Re: ${!variable@operator} does not work for variables without values; inconsistencies between present and absent [@] for @A and @a

[Arfrever Frehtes Taifersar Arahesis]

Chet Ramey <chet.ramey@case.edu> 2020-02-20 21:22 UTC:
> On 2/19/20 7:46 PM, Arfrever Frehtes Taifersar Arahesis wrote:
>> But I am not interested in any ${!varname[@]}, but instead in applying
>> @operator transformations.
>
> OK, let's see how these work.
>
> Given the following
>
> VAR2=(aaa bbb)
> varname=VAR2
>
> What does
>
> echo ${!varname[@]@Q}
>
> output?
>
> You first have to expand `varname[@]' as an indirect reference.
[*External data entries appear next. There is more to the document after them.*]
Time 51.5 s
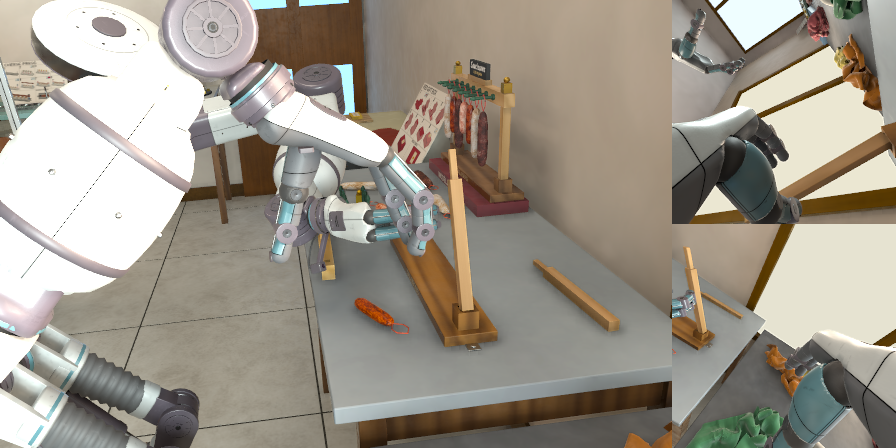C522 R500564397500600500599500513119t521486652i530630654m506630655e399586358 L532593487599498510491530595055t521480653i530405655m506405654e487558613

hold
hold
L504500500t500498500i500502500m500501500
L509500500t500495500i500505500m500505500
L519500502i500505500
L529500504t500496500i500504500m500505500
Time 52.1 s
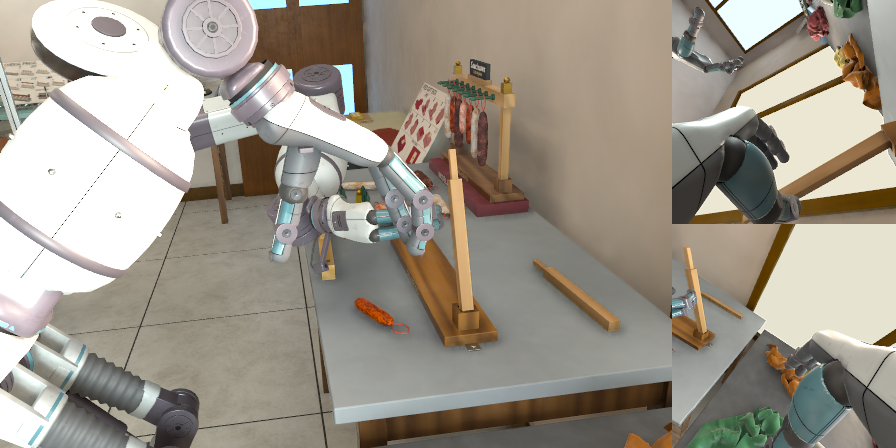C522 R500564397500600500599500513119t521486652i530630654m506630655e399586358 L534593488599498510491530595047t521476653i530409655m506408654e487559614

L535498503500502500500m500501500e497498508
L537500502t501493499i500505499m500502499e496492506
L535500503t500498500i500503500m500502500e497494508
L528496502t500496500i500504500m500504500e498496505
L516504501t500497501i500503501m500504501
Since
> varname is a scalar variable, varname[@] expands to the same thing as
> varname, which is VAR2. Now you expand VAR2, which, since VAR2 is an
> array variable, is the same as VAR2[0]. That gives you "aaa", so the
> output is 'aaa'.

Your explanation is convincing for varname=VAR2 but now I would expect
different results for varname=VAR2[@].

Current actual results:
$ VAR2=(aaa bbb)
$ varname="VAR2[@]"
$ echo "${VAR2@Q}"
'aaa'
$ echo "${VAR2[@]@Q}"
'aaa' 'bbb'
$ echo "${!varname@Q}"

$ echo "${!varname[@]@Q}"

$

Expected results for last 2 commands:

$ echo "${!varname@Q}"
'aaa' 'bbb'
$ echo "${!varname[@]@Q}"
bash: ${VAR2[@][@]@Q}: bad substitution    # This is example from
direct usage of [@][@]
$

--
Arfrever Frehtes Taifersar Arahesis